“I’m hungry, give me something to eat.”
It was not for nothing that the offspring has earned the nickname Bottomless Pit in the house. It is a nickname that is well-earned. It haunts me, that sentence, in my dreams and my waking hours. I get nightmares which have his voice rising plaintively in ear-piercing decibels screaming “I’m hungry give me something to eat,” while I go through a kitchen cabinet in a panic, and with bleeding ears, only to find all the jars with the stash of anytime snacking reduced to zero by the magnificent munching machine I spawned. Oh. That was no nightmare, that was yesterday.
If you have an adolescent in the house, you might find this familiar.
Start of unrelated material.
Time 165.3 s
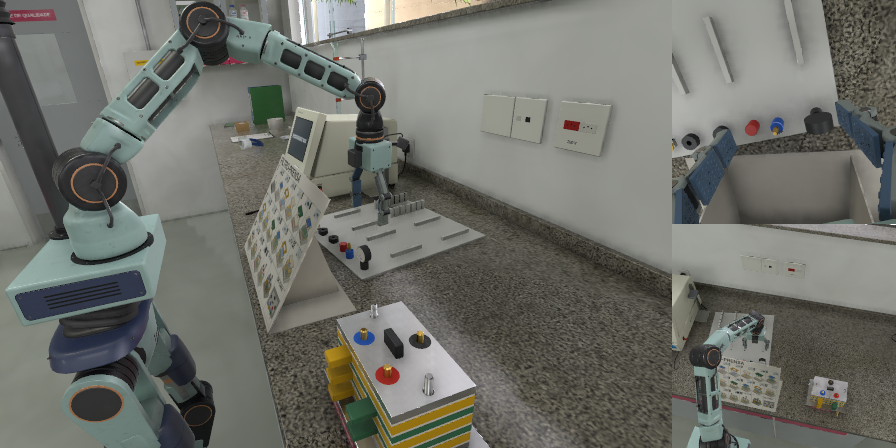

One moment you’ve returned from your monthly grocery shopping, carefully packed everything away, stocked the fridge so that the shelves are bulging in a pleasing manner, and you dust your hands with the pleasure of a task well done. A few hours later, make that circa midnight, you are in the market for a snack and you take yourself to the kitchen, visualising the totally yummy sandwich you are going to make yourself from the salami slices, the multigrain bread and the sandwich spread you just put into the fridge a few hours ago. You throw the fridge open and find yourself greeted by the gruesome remains of the empty bread pack, with the thick ends and a few crumbs left considerately behind for anyone who might crave a midnight snack.